Highlighted on the TUC's touchstone blog, the key findings of the report are:
- Social care workers are losing out on an estimated £130 million a year due to pay rates that are in breach of the National Minimum Wage.
- Around 160,000 care workers (out of 1.4 million) are being paid less than the minimum wage when all working time is considered. The average loss for those not receiving the minimum wage is around £815 per year.
- The minimum wage underpayment is primarily down to the failure of employers to pay staff at a level that adequately covers all of their working time. This includes time spent travelling between clients for domiciliary care workers, many of whom will have to make a number of journeys between clients each day. It’s also due to unpaid training time and ‘on call’ time.
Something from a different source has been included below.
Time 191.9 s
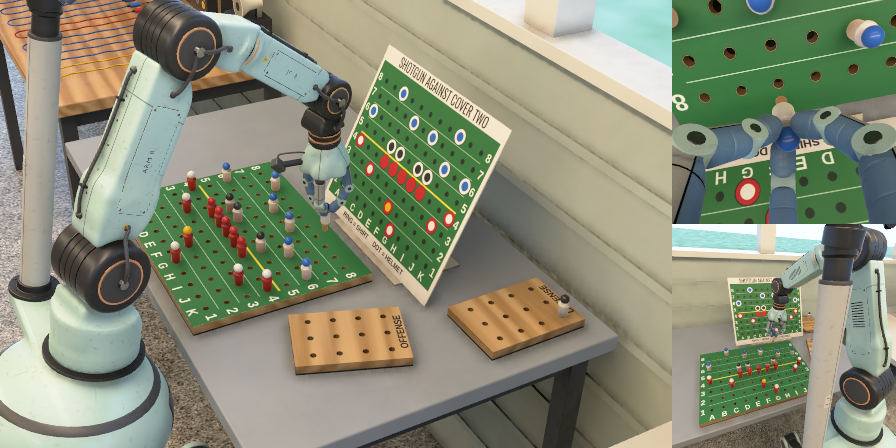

As author Laura Gardiner says:
'There is increasing recognition that a better deal for the workforce will be essential to the quality and sustainability of social care provision in the UK, but so far there has been scant evidence as to the scale of investment needed. The Resolution Foundation is currently undertaking a major investigation into the costs of improving care worker conditions – via things like paying the living wage and enhancing pension contributions – and the wider savings that would result, for example through lower tax credit spending as wages rise.
But before we consider the costs and benefits of improvements like these, it is essential to ensure that pay levels at least comply with the law. The National Minimum Wage is a right, not a privilege, but previous research has shown that a significant minority of frontline care workers are not receiving it. This note describes how we have developed this previous research by estimating the quantum of wages missing from frontline workers’ pockets each year due to minimum wage non-compliance on the part of care providers.'
Globally, care workers are organising to change the situation, and putting pressure on employers and governments to take action to ensure minimums are being met. In New Zealand a successful legal case taken by a care worker and her union, the Service and Food Workers' Union, has resulted in a landmark ruling to mandate at least minimum wage payments to care sector workers.
However minimums are just the beginning. Care workers around the world are organising and uniting for decent pay, decent jobs, and respect for their work. This groundswell will continue until care work is valued and workers doing difficult and demanding care work are paid enough to live on, and enough to participate in society - a life beyond working and paying the bills.